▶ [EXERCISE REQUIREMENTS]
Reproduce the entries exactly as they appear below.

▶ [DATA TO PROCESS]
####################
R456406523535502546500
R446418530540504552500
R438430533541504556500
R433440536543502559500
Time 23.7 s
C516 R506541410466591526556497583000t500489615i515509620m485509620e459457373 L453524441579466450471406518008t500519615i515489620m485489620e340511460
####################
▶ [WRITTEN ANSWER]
R456406523535502546500
R446418530540504552500
R438430533541504556500
R433440536543502559500
Time 23.7 s
C516 R506541410466591526556497583000t500489615i515509620m485509620e459457373 L453524441579466450471406518008t500519615i515489620m485489620e340511460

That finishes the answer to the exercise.